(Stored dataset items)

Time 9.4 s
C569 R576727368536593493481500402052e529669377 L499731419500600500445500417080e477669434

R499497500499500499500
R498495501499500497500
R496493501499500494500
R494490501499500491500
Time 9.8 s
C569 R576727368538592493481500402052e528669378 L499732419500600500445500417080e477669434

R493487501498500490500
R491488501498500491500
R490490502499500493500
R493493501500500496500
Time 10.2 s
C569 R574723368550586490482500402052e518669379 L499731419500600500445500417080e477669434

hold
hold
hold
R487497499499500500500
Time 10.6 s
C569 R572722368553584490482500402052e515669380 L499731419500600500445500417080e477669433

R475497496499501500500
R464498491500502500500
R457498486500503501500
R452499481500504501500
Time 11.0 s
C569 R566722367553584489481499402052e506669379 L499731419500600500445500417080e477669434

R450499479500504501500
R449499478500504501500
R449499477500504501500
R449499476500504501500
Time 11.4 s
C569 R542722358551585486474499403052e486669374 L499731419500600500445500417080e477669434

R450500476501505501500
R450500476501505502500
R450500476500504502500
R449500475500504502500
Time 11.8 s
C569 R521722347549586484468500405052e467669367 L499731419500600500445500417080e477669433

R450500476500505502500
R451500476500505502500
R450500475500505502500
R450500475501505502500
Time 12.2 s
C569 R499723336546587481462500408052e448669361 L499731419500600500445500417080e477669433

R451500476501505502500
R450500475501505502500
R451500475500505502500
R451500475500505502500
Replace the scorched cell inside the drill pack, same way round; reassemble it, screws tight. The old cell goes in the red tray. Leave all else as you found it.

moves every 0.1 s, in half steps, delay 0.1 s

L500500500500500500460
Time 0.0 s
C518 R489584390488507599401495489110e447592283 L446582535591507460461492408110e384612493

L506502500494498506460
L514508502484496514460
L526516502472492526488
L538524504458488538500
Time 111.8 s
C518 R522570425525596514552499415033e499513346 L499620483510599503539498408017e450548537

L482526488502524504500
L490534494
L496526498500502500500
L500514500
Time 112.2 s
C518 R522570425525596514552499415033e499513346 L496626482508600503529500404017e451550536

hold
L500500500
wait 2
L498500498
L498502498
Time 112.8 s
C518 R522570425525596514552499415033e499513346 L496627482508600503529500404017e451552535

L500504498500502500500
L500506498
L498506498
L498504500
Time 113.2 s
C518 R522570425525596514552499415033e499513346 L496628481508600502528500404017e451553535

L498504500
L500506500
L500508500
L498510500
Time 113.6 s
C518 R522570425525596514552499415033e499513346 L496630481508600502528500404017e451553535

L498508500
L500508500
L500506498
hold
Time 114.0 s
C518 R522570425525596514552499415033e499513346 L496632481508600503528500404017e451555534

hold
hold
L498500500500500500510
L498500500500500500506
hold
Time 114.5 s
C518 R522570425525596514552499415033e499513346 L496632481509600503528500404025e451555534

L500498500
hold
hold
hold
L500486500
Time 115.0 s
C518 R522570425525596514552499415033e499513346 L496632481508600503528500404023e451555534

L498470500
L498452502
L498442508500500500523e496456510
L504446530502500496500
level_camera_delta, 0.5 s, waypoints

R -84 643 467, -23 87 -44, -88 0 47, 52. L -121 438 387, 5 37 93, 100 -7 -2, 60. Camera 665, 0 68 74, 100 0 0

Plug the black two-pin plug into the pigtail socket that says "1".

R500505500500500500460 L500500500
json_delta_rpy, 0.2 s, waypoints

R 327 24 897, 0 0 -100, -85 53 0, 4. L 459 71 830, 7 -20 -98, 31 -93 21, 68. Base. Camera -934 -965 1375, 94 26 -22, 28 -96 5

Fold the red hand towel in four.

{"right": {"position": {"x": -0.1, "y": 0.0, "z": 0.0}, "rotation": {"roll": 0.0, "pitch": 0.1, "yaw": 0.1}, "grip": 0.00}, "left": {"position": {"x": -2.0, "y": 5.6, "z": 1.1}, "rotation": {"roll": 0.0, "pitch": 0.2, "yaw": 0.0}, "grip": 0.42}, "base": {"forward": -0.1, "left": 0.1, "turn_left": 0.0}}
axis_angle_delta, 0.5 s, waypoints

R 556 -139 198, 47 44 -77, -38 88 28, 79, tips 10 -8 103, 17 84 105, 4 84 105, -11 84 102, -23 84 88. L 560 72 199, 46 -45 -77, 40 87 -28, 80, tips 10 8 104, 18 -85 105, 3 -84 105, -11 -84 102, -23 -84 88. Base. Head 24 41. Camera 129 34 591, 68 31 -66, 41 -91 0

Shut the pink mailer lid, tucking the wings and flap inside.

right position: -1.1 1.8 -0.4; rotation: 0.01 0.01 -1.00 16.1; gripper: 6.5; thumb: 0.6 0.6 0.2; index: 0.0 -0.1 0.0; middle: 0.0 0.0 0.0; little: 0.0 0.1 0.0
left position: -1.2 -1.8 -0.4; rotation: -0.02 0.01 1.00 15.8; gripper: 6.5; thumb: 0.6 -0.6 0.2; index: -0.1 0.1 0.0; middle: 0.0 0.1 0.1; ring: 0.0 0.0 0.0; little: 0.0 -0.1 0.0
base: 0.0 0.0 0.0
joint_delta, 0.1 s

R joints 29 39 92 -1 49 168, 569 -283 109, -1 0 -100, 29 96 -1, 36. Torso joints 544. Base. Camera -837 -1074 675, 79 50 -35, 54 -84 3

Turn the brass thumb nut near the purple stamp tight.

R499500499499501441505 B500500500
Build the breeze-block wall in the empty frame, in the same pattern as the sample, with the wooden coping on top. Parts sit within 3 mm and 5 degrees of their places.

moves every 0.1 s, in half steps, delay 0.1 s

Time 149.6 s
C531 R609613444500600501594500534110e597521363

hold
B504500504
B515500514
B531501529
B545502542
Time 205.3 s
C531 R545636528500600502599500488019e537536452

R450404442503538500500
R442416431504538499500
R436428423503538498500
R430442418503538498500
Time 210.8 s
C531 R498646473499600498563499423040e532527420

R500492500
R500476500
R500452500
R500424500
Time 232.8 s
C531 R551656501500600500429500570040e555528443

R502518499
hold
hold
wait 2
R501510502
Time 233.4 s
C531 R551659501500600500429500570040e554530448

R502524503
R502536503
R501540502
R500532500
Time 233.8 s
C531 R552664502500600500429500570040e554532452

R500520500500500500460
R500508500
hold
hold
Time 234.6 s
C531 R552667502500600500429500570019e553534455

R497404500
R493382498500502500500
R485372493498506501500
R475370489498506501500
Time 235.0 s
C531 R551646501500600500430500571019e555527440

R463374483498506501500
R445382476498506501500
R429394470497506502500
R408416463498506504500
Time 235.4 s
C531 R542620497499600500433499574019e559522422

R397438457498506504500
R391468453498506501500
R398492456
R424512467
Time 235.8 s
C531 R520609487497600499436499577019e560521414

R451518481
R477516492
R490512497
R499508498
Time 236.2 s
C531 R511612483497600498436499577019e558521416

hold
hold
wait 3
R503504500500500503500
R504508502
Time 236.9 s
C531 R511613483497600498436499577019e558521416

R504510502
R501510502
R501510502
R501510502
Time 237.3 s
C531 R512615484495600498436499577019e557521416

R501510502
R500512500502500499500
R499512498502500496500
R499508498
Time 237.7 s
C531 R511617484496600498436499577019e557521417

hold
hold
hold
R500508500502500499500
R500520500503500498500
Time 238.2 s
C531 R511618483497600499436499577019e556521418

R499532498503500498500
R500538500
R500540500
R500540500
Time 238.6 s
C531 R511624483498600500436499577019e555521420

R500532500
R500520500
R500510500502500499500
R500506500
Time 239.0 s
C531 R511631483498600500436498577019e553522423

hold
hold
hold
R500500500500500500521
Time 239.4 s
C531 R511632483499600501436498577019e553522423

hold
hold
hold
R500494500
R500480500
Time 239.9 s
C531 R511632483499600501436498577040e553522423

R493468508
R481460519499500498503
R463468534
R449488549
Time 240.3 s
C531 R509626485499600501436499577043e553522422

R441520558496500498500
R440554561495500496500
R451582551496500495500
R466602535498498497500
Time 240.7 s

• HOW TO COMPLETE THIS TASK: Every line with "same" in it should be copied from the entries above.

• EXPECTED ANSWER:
Replace the scorched cell inside the drill pack, same way round; reassemble it, screws tight. The old cell goes in the red tray. Leave all else as you found it.
Build the breeze-block wall in the empty frame, in the same pattern as the sample, with the wooden coping on top. Parts sit within 3 mm and 5 degrees of their places.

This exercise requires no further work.